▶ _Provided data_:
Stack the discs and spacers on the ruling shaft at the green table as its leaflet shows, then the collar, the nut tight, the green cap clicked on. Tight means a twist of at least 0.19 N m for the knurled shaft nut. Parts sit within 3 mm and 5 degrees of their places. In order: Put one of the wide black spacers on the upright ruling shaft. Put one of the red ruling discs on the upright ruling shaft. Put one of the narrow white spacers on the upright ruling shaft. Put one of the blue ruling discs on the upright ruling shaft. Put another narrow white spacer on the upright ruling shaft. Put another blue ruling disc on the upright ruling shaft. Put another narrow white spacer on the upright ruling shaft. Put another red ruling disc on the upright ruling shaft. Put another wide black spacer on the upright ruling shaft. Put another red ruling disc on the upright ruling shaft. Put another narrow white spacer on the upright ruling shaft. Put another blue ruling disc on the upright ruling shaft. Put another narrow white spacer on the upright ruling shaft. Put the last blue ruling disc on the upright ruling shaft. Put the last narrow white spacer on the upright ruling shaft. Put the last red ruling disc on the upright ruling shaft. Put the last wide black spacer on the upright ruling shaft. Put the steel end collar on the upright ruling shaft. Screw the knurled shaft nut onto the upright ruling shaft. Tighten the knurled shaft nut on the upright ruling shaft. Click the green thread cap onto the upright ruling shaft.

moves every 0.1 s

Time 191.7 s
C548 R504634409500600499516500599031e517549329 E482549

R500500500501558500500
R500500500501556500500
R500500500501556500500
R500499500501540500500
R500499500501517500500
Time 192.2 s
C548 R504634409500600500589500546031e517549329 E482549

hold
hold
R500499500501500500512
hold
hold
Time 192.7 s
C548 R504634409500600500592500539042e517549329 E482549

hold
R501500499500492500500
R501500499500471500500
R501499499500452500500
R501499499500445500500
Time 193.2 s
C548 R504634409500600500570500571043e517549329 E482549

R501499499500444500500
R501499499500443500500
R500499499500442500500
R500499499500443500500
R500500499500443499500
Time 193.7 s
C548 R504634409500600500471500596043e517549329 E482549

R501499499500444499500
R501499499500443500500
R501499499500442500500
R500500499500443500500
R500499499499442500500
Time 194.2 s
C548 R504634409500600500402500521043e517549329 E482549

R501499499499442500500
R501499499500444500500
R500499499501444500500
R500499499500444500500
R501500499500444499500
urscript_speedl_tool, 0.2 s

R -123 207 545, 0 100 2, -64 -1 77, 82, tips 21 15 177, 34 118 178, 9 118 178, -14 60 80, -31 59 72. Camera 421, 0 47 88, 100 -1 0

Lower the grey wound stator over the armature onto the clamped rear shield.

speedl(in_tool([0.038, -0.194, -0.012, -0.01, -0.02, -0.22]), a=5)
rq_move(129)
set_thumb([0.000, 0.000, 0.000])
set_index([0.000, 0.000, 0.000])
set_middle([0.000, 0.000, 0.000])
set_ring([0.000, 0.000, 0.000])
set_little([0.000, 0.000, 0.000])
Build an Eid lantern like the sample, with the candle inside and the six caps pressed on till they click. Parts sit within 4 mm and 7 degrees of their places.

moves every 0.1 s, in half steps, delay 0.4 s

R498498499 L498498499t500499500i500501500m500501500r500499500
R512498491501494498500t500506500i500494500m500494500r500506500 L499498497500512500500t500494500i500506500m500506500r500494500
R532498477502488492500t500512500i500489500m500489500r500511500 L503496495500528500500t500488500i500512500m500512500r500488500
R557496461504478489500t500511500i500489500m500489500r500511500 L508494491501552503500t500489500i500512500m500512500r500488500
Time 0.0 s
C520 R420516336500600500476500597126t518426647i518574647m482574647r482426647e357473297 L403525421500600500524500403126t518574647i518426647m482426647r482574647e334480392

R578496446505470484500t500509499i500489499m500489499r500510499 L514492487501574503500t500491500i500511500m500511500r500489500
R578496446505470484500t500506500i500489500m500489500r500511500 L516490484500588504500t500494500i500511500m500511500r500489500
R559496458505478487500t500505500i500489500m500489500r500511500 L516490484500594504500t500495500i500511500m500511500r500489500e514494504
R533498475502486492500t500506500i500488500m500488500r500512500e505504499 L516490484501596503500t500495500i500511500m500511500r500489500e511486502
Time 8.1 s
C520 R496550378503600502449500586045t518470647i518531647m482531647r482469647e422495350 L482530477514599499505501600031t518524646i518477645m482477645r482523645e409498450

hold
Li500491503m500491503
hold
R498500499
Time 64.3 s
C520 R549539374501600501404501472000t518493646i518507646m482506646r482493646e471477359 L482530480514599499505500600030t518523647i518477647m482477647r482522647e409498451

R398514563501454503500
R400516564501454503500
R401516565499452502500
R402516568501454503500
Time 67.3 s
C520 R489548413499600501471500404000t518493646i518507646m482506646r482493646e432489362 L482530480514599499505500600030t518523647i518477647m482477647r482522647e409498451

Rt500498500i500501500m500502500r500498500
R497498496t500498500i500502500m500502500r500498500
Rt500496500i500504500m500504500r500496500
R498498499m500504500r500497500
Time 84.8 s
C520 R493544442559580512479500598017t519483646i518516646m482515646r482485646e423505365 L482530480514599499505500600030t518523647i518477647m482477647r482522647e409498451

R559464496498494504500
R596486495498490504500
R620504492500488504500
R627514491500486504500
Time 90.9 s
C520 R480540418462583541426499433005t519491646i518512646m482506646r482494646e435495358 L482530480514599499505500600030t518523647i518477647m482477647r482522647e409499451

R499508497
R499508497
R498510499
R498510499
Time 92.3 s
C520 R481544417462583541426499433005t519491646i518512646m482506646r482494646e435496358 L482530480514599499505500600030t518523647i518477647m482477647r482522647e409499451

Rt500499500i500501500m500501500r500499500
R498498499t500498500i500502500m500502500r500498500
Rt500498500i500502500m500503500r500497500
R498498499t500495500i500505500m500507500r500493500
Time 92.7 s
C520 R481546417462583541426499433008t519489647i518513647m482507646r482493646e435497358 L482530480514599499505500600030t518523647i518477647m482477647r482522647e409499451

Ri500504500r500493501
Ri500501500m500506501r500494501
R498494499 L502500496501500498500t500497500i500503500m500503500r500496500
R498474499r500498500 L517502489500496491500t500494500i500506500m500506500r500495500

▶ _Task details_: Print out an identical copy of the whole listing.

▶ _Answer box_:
Stack the discs and spacers on the ruling shaft at the green table as its leaflet shows, then the collar, the nut tight, the green cap clicked on. Tight means a twist of at least 0.19 N m for the knurled shaft nut. Parts sit within 3 mm and 5 degrees of their places. In order: Put one of the wide black spacers on the upright ruling shaft. Put one of the red ruling discs on the upright ruling shaft. Put one of the narrow white spacers on the upright ruling shaft. Put one of the blue ruling discs on the upright ruling shaft. Put another narrow white spacer on the upright ruling shaft. Put another blue ruling disc on the upright ruling shaft. Put another narrow white spacer on the upright ruling shaft. Put another red ruling disc on the upright ruling shaft. Put another wide black spacer on the upright ruling shaft. Put another red ruling disc on the upright ruling shaft. Put another narrow white spacer on the upright ruling shaft. Put another blue ruling disc on the upright ruling shaft. Put another narrow white spacer on the upright ruling shaft. Put the last blue ruling disc on the upright ruling shaft. Put the last narrow white spacer on the upright ruling shaft. Put the last red ruling disc on the upright ruling shaft. Put the last wide black spacer on the upright ruling shaft. Put the steel end collar on the upright ruling shaft. Screw the knurled shaft nut onto the upright ruling shaft. Tighten the knurled shaft nut on the upright ruling shaft. Click the green thread cap onto the upright ruling shaft.

moves every 0.1 s

Time 191.7 s
C548 R504634409500600499516500599031e517549329 E482549

R500500500501558500500
R500500500501556500500
R500500500501556500500
R500499500501540500500
R500499500501517500500
Time 192.2 s
C548 R504634409500600500589500546031e517549329 E482549

hold
hold
R500499500501500500512
hold
hold
Time 192.7 s
C548 R504634409500600500592500539042e517549329 E482549

hold
R501500499500492500500
R501500499500471500500
R501499499500452500500
R501499499500445500500
Time 193.2 s
C548 R504634409500600500570500571043e517549329 E482549

R501499499500444500500
R501499499500443500500
R500499499500442500500
R500499499500443500500
R500500499500443499500
Time 193.7 s
C548 R504634409500600500471500596043e517549329 E482549

R501499499500444499500
R501499499500443500500
R501499499500442500500
R500500499500443500500
R500499499499442500500
Time 194.2 s
C548 R504634409500600500402500521043e517549329 E482549

R501499499499442500500
R501499499500444500500
R500499499501444500500
R500499499500444500500
R501500499500444499500
urscript_speedl_tool, 0.2 s

R -123 207 545, 0 100 2, -64 -1 77, 82, tips 21 15 177, 34 118 178, 9 118 178, -14 60 80, -31 59 72. Camera 421, 0 47 88, 100 -1 0

Lower the grey wound stator over the armature onto the clamped rear shield.

speedl(in_tool([0.038, -0.194, -0.012, -0.01, -0.02, -0.22]), a=5)
rq_move(129)
set_thumb([0.000, 0.000, 0.000])
set_index([0.000, 0.000, 0.000])
set_middle([0.000, 0.000, 0.000])
set_ring([0.000, 0.000, 0.000])
set_little([0.000, 0.000, 0.000])
Build an Eid lantern like the sample, with the candle inside and the six caps pressed on till they click. Parts sit within 4 mm and 7 degrees of their places.

moves every 0.1 s, in half steps, delay 0.4 s

R498498499 L498498499t500499500i500501500m500501500r500499500
R512498491501494498500t500506500i500494500m500494500r500506500 L499498497500512500500t500494500i500506500m500506500r500494500
R532498477502488492500t500512500i500489500m500489500r500511500 L503496495500528500500t500488500i500512500m500512500r500488500
R557496461504478489500t500511500i500489500m500489500r500511500 L508494491501552503500t500489500i500512500m500512500r500488500
Time 0.0 s
C520 R420516336500600500476500597126t518426647i518574647m482574647r482426647e357473297 L403525421500600500524500403126t518574647i518426647m482426647r482574647e334480392

R578496446505470484500t500509499i500489499m500489499r500510499 L514492487501574503500t500491500i500511500m500511500r500489500
R578496446505470484500t500506500i500489500m500489500r500511500 L516490484500588504500t500494500i500511500m500511500r500489500
R559496458505478487500t500505500i500489500m500489500r500511500 L516490484500594504500t500495500i500511500m500511500r500489500e514494504
R533498475502486492500t500506500i500488500m500488500r500512500e505504499 L516490484501596503500t500495500i500511500m500511500r500489500e511486502
Time 8.1 s
C520 R496550378503600502449500586045t518470647i518531647m482531647r482469647e422495350 L482530477514599499505501600031t518524646i518477645m482477645r482523645e409498450

hold
Li500491503m500491503
hold
R498500499
Time 64.3 s
C520 R549539374501600501404501472000t518493646i518507646m482506646r482493646e471477359 L482530480514599499505500600030t518523647i518477647m482477647r482522647e409498451

R398514563501454503500
R400516564501454503500
R401516565499452502500
R402516568501454503500
Time 67.3 s
C520 R489548413499600501471500404000t518493646i518507646m482506646r482493646e432489362 L482530480514599499505500600030t518523647i518477647m482477647r482522647e409498451

Rt500498500i500501500m500502500r500498500
R497498496t500498500i500502500m500502500r500498500
Rt500496500i500504500m500504500r500496500
R498498499m500504500r500497500
Time 84.8 s
C520 R493544442559580512479500598017t519483646i518516646m482515646r482485646e423505365 L482530480514599499505500600030t518523647i518477647m482477647r482522647e409498451

R559464496498494504500
R596486495498490504500
R620504492500488504500
R627514491500486504500
Time 90.9 s
C520 R480540418462583541426499433005t519491646i518512646m482506646r482494646e435495358 L482530480514599499505500600030t518523647i518477647m482477647r482522647e409499451

R499508497
R499508497
R498510499
R498510499
Time 92.3 s
C520 R481544417462583541426499433005t519491646i518512646m482506646r482494646e435496358 L482530480514599499505500600030t518523647i518477647m482477647r482522647e409499451

Rt500499500i500501500m500501500r500499500
R498498499t500498500i500502500m500502500r500498500
Rt500498500i500502500m500503500r500497500
R498498499t500495500i500505500m500507500r500493500
Time 92.7 s
C520 R481546417462583541426499433008t519489647i518513647m482507646r482493646e435497358 L482530480514599499505500600030t518523647i518477647m482477647r482522647e409499451

Ri500504500r500493501
Ri500501500m500506501r500494501
R498494499 L502500496501500498500t500497500i500503500m500503500r500496500
R498474499r500498500 L517502489500496491500t500494500i500506500m500506500r500495500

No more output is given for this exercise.